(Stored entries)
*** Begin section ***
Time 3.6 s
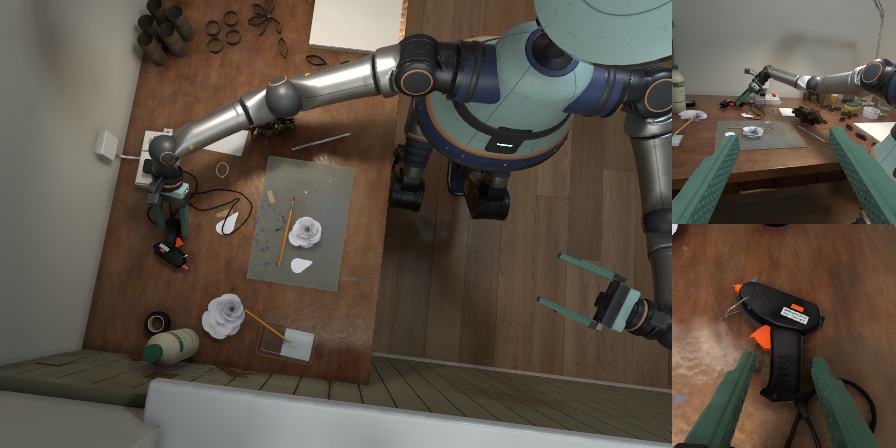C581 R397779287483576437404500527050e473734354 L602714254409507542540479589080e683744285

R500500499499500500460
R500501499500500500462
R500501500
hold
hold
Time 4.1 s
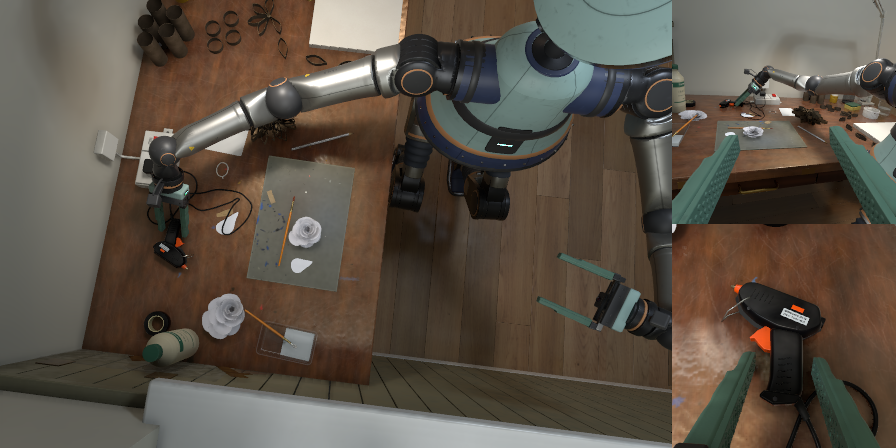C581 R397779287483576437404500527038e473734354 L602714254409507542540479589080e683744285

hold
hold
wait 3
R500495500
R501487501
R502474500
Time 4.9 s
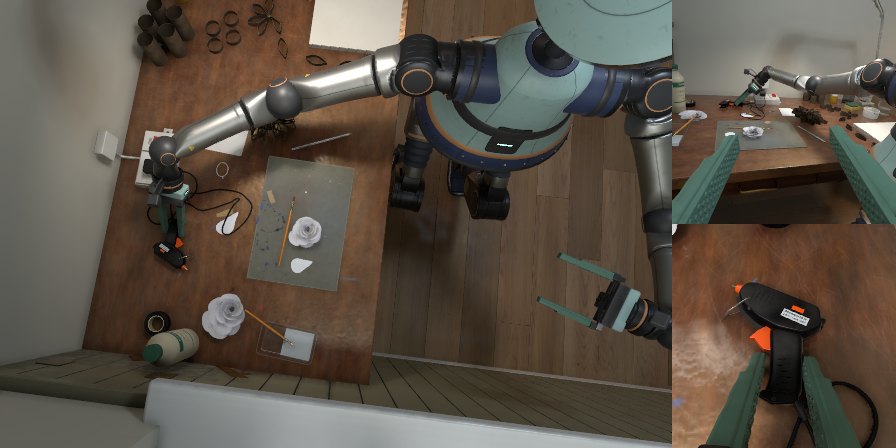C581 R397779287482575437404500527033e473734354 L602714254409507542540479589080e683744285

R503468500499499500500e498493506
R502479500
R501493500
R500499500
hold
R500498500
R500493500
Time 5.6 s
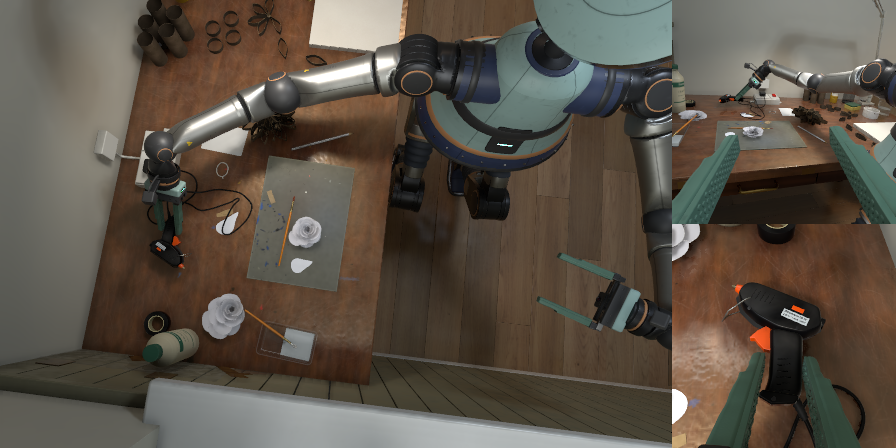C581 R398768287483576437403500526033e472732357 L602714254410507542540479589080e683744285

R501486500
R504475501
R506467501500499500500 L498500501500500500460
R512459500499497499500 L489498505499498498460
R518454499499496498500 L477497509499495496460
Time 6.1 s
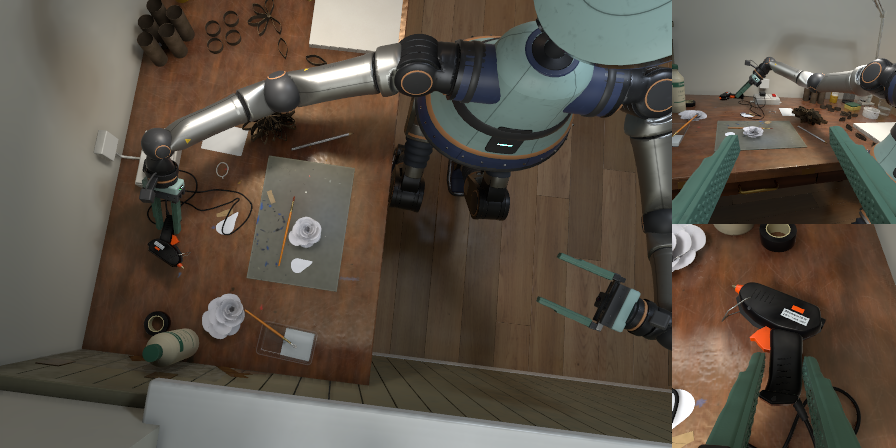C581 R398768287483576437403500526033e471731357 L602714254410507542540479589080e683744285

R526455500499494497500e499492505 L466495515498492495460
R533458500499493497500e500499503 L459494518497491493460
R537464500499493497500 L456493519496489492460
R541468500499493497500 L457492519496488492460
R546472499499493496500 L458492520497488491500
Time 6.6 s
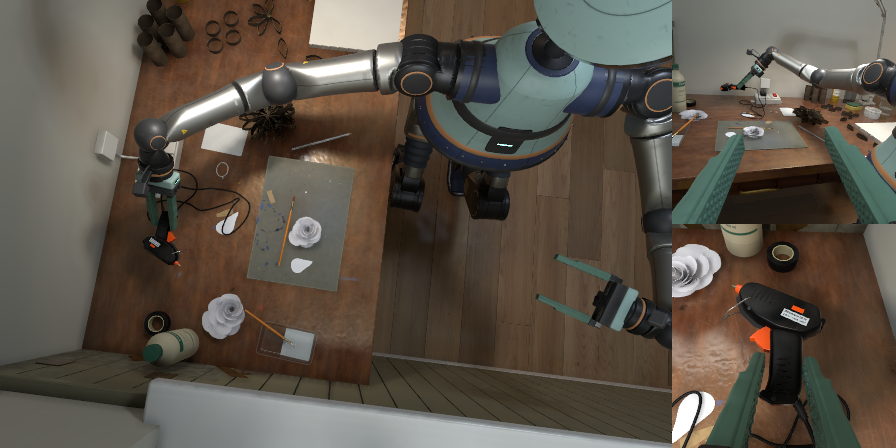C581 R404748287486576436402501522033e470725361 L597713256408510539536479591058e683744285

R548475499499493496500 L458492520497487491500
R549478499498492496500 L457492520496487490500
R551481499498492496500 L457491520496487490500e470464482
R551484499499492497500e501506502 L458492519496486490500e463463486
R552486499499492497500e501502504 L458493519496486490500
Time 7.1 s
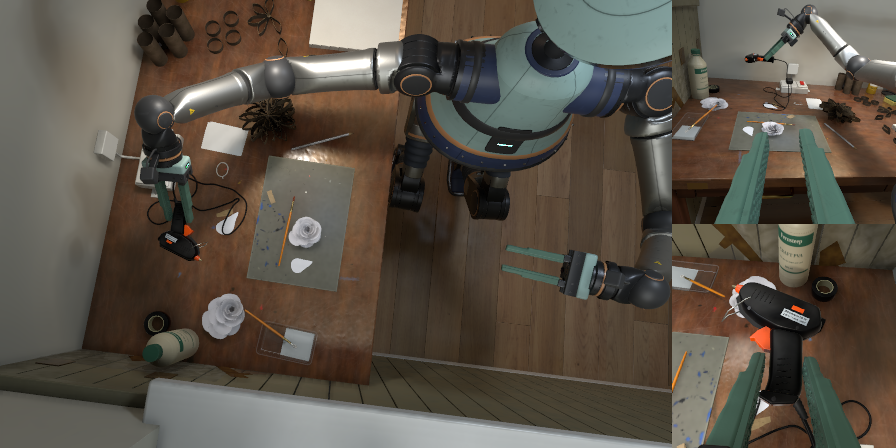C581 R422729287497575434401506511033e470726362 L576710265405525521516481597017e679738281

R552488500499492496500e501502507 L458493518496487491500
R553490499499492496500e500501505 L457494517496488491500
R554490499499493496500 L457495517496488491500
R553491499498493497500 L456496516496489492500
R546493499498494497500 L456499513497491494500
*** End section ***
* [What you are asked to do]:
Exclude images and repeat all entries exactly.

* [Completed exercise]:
Time 3.6 s
C581 R397779287483576437404500527050e473734354 L602714254409507542540479589080e683744285

R500500499499500500460
R500501499500500500462
R500501500
hold
hold
Time 4.1 s
C581 R397779287483576437404500527038e473734354 L602714254409507542540479589080e683744285

hold
hold
wait 3
R500495500
R501487501
R502474500
Time 4.9 s
C581 R397779287482575437404500527033e473734354 L602714254409507542540479589080e683744285

R503468500499499500500e498493506
R502479500
R501493500
R500499500
hold
R500498500
R500493500
Time 5.6 s
C581 R398768287483576437403500526033e472732357 L602714254410507542540479589080e683744285

R501486500
R504475501
R506467501500499500500 L498500501500500500460
R512459500499497499500 L489498505499498498460
R518454499499496498500 L477497509499495496460
Time 6.1 s
C581 R398768287483576437403500526033e471731357 L602714254410507542540479589080e683744285

R526455500499494497500e499492505 L466495515498492495460
R533458500499493497500e500499503 L459494518497491493460
R537464500499493497500 L456493519496489492460
R541468500499493497500 L457492519496488492460
R546472499499493496500 L458492520497488491500
Time 6.6 s
C581 R404748287486576436402501522033e470725361 L597713256408510539536479591058e683744285

R548475499499493496500 L458492520497487491500
R549478499498492496500 L457492520496487490500
R551481499498492496500 L457491520496487490500e470464482
R551484499499492497500e501506502 L458492519496486490500e463463486
R552486499499492497500e501502504 L458493519496486490500
Time 7.1 s
C581 R422729287497575434401506511033e470726362 L576710265405525521516481597017e679738281

R552488500499492496500e501502507 L458493518496487491500
R553490499499492496500e500501505 L457494517496488491500
R554490499499493496500 L457495517496488491500
R553491499498493497500 L456496516496489492500
R546493499498494497500 L456499513497491494500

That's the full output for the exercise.